There Athanasios built his ascetic refuge and organized the first systematic monastic community with a strict cenobitic Rule which he formulated himself. The brotherhood under Athanasios had fourteen members. Initially, the holy anchorite built the church of the Mother of God, to whom he also dedicated the Monastery, as he himself said to his fellow ascetics shortly before his death: “I entrust you to the protection of the Most Holy Theotokos and Ever-Virgin Mary, to whom this Monastery is dedicated.” He built another church in honor of the Transfiguration of Christ, which later became the katholikon of the Monastery and gave it its final name of Transfiguration Monastery, which is preserved until today.

Saint Athanasios made this steep and inaccessible rock into an easy path to our Lord, Who is the Cornerstone of our Church: "This hard stone, Father, you labored hard to make it a path to the Cornerstone."

Today as one climbs up the rocky stairway to the monastery, on the left just before the entrance, one can see the Hermitage of Saint Athanasios within the natural crevice in the rock arranged as a humble and basic dwelling with a small chapel.
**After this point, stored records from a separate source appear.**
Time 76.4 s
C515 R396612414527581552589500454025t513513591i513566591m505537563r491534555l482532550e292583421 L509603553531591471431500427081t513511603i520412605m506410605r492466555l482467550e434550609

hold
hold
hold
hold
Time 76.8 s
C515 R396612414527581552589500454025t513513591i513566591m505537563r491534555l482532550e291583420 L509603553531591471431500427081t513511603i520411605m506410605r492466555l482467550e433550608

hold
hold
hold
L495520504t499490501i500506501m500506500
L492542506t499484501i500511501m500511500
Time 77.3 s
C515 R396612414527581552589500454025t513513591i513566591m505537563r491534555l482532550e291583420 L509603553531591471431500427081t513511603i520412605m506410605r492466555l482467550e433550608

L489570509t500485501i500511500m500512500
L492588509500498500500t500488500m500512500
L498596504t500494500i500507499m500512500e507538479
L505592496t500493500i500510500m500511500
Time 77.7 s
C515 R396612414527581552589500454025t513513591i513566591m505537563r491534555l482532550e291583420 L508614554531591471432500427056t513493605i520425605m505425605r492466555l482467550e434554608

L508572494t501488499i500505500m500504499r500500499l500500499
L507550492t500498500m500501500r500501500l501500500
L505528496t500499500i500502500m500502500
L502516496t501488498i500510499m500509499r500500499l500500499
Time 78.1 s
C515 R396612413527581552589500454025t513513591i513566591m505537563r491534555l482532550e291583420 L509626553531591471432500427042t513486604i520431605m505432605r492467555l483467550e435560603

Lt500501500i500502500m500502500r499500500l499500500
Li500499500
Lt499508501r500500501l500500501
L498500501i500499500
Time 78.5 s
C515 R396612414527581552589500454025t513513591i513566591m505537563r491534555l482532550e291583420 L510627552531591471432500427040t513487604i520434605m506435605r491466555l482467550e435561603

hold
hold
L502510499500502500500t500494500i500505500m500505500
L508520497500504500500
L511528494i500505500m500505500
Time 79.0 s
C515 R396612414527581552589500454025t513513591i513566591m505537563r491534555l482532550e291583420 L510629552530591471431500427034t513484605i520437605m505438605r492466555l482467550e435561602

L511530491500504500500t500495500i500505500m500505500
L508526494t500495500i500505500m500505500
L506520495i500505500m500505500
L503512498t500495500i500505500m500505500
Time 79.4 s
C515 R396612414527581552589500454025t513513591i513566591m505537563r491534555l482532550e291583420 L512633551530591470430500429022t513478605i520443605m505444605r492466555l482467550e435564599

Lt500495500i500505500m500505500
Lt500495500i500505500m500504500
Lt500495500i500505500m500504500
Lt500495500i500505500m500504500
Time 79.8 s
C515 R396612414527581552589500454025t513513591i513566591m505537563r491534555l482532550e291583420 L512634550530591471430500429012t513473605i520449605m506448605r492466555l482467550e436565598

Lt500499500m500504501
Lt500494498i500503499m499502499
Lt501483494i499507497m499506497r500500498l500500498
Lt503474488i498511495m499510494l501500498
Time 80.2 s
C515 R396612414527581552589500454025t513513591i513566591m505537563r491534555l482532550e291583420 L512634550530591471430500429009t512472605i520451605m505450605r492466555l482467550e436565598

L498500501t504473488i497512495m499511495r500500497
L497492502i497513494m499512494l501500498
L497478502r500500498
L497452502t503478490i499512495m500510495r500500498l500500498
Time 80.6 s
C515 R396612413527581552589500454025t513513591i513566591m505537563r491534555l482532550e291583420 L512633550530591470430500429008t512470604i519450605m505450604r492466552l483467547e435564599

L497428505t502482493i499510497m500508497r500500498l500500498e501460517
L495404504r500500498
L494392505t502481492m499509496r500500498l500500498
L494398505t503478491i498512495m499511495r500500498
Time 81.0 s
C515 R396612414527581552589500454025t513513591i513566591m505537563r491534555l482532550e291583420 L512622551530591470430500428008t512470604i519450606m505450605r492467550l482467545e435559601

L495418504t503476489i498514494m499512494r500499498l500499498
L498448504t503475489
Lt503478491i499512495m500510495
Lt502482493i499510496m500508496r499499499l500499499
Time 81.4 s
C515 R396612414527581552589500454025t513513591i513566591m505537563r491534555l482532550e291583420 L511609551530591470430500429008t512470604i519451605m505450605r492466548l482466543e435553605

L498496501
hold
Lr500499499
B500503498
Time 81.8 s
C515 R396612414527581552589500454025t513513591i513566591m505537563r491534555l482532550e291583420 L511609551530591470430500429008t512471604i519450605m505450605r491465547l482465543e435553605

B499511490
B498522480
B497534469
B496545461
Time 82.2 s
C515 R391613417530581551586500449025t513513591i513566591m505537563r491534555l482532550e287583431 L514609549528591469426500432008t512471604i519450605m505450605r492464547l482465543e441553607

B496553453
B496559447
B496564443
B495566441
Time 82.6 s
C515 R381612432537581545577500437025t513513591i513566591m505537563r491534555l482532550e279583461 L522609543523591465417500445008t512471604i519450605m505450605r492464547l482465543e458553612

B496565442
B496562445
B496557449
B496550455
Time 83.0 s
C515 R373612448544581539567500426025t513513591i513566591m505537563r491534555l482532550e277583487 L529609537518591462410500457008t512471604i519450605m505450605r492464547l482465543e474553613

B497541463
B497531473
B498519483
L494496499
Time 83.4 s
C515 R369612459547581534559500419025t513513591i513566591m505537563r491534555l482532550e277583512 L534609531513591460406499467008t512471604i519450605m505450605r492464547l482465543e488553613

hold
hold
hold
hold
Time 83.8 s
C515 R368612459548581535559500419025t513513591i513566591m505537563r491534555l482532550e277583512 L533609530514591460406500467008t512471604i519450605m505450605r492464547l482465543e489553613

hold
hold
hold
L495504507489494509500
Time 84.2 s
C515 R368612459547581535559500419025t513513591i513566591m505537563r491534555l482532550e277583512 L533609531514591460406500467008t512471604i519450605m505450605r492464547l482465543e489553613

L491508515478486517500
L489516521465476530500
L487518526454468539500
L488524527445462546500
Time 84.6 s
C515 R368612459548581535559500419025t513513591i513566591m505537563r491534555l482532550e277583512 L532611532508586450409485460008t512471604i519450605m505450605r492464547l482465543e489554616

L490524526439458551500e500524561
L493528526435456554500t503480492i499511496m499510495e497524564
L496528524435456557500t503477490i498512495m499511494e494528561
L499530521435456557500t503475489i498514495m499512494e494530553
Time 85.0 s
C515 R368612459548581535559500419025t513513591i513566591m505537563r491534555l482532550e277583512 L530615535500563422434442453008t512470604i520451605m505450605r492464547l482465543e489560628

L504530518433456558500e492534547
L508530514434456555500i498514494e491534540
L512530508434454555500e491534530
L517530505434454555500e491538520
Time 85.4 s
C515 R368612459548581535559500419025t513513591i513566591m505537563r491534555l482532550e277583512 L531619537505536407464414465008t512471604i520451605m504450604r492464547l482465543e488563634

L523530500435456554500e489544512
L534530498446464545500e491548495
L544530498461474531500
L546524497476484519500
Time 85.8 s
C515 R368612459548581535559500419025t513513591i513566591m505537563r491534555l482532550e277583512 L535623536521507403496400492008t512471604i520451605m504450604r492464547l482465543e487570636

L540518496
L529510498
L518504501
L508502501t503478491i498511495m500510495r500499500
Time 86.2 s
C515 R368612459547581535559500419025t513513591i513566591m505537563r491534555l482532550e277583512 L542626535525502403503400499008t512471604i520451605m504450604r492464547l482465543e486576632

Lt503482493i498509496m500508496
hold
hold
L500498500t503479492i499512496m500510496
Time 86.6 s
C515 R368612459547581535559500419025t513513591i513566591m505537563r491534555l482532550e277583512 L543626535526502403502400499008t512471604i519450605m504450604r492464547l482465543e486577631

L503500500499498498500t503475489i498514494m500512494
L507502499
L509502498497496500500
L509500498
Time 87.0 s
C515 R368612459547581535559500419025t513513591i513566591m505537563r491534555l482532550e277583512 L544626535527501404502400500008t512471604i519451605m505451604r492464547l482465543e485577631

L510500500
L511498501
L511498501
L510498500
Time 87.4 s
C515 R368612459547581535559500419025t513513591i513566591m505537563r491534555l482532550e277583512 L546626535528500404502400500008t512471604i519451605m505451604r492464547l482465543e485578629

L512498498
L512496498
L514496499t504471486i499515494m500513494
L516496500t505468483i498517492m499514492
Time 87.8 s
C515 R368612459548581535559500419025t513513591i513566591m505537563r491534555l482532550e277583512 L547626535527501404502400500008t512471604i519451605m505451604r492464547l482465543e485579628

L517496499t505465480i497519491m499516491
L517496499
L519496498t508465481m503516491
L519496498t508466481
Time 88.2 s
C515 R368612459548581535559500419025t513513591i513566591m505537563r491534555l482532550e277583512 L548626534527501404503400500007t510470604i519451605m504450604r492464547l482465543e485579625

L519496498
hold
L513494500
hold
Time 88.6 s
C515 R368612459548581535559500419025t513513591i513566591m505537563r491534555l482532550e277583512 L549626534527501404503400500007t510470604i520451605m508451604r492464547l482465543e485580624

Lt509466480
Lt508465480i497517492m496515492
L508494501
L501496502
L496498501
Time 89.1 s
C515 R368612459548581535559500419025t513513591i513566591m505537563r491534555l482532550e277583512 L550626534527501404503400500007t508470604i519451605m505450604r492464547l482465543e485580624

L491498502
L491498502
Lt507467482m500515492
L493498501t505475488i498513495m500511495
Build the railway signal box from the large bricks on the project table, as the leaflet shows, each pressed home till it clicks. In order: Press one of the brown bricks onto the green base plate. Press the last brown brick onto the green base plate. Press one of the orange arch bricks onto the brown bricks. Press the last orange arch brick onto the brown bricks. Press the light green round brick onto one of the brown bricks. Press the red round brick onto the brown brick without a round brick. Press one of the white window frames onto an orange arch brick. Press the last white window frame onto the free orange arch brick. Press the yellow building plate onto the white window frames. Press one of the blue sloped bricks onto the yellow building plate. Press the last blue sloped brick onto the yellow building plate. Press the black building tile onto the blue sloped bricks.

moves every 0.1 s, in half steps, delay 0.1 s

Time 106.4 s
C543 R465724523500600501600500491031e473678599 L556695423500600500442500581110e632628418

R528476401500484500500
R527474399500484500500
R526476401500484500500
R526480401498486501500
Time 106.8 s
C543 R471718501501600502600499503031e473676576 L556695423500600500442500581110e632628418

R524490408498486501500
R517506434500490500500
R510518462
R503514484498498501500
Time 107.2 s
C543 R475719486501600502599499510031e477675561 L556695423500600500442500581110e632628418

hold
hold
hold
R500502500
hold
Here, according to tradition, the holy hermit first lived alone after he had climbed the Wide Rock, and before he built a church on the rocky ledge, with cells for the monks who began to gather there.

As humble as Athanasios had been all his life, he remained an ordinary monk. Perhaps due to his great humility, he did not leave any written texts, although he was very knowledgeable and well educated.

According to his biographer, he reposed peacefully after a brief illness (gall bladder and liver) at the age of seventy-eight, probably in the year 1380, on April 20th. Shortly before his death, Saint Athanasios chose Hieromonk Makarios to be the Spiritual Father of the Great Meteoron after his death: “I command that you have Hieromonk Makarios as the Protos and Spiritual Father. This is because, from the beginning, before I became ill, I entrusted him with the supervision of the daily and practical needs of the Monastery. Now it would be beneficial for him to guide and regulate your spiritual conduct."

Yet this only lasted a short time, since by November 1381 the former king John Urosh, and now the monk Joasaph, assumed the role as successor to Saint Athanasios, with his blessing while alive and with the mutual consent of the entire brotherhood, he became the second founder and builder of the Great Meteoron.